To be eligible for premium-free Part A Medicare coverage, you must have at least 40 quarters of work in a job that paid Social Security taxes or have a spouse who qualifies for premium-free Part A, or be eligible for Railroad Retirement benefits. If you do not meet these requirements, you will likely pay a monthly premium for Part A, which will depend on how many years you or your spouse worked at a job where you paid Social Security taxes in the U.S.

In 2023, the monthly Part A premium will be $0 for those who worked for 40 quarters or more or were federal employees on January 1, 1983, or state or local employees after March 31, 1986. Those who worked between 30 and 39 quarters will pay $278 per month, while those who worked less than 30 quarters will pay $506 per month.

How to Qualify Based on Your Spouse’s Social Security Benefits

If you have not worked for at least 40 calendar quarters while paying Social Security taxes in the U.S., but your spouse has, you may still qualify for premium-free Medicare Part A based on your spouse’s work history once you reach 65 years old. However, it’s important to note that if you become disabled before turning 65 and don’t have a sufficient work history, you cannot qualify for Social Security Disability (SSDI) based on your spouse’s work history.

To be eligible for premium-free Part A based on your spouse’s work history at 65, you must meet the following criteria:

  • You are currently married, your spouse is eligible for Social Security benefits (retirement or disability), and you have been married for at least one year before applying.
  • You are divorced, your former spouse is eligible for Social Security benefits (retirement or disability), you were married for at least ten years, and you are now single.
  • You are widowed, and you were married for at least nine months before your spouse passed away, and you are now single.

Can I Get Free Part B If I’m Receiving Social Security Benefits?

Most people don’t pay a monthly premium for Medicare Part A. However, if they have Medicare Part B and are receiving Social Security or Railroad Retirement Board benefits, their Medicare Part B premium is typically deducted from their monthly benefit payment.
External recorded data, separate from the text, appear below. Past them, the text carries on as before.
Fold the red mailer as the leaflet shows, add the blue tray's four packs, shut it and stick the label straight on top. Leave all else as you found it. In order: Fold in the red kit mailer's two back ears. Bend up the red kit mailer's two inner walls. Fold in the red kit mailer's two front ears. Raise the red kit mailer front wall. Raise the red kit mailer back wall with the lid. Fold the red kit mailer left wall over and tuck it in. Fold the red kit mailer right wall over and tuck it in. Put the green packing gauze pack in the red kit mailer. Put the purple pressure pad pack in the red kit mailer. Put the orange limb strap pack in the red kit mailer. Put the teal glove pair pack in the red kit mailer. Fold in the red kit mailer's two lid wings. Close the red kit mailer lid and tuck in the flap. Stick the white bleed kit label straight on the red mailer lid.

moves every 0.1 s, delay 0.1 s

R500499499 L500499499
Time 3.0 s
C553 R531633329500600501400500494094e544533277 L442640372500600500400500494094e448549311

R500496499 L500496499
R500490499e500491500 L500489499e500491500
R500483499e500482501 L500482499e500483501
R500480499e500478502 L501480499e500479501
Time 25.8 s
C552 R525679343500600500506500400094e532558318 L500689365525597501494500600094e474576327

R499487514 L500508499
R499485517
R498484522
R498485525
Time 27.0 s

Those with Medicare Part B who aren’t yet receiving Social Security or Railroad Retirement Board benefits will receive a bill each month called “Notice of Medicare Premium Payment Due” (CMS-500) and need to make arrangements to pay it.

Currently, the monthly premium is 164.90$ for most Medicare beneficiaries. Some beneficiaries may pay extra because of IRMAA. If you have a higher income, you will pay more out-of-pocket based on your tax returns from two years prior.

What Are the Types of Social Security Benefits?

The Social Security program was created by the Social Security Act signed into law by President Franklin D. Roosevelt in 1935. Initially, it paid benefits only to workers aged 65 and older, but in the 1970s, the government allowed workers to claim benefits as early as 62 and instituted annual cost-of-living adjustments (COLAs) to keep pace with inflation. However, the program’s trust funds are expected to be depleted by 2034, after which it would be able to pay only 77% of benefits to retirees. The government has proposed solutions to ensure the program’s long-term sustainability, but no plans have been implemented yet. Today’s workers need to prioritize their personal retirement savings to cover most of their expenses independently in the future.

Social Security benefits come in three main types: retirement, disability, and survivor benefits. Retirement benefits are available to workers who are at least 62 years old and have earned at least 40 credits. The size of benefit checks is determined by average indexed monthly earnings (AIME) over the 35 highest-earning years and the age at which benefits are claimed.

Disability benefits are available to adults 18 years or older who are unable to work due to a physical or mental disability expected to last at least 12 months or result in death. 

Survivor benefits are available to surviving spouses or children of a deceased worker who meet certain age and dependency requirements. Eligibility for each benefit type is determined by different factors, such as earnings history, medical condition, and relationship to the deceased worker.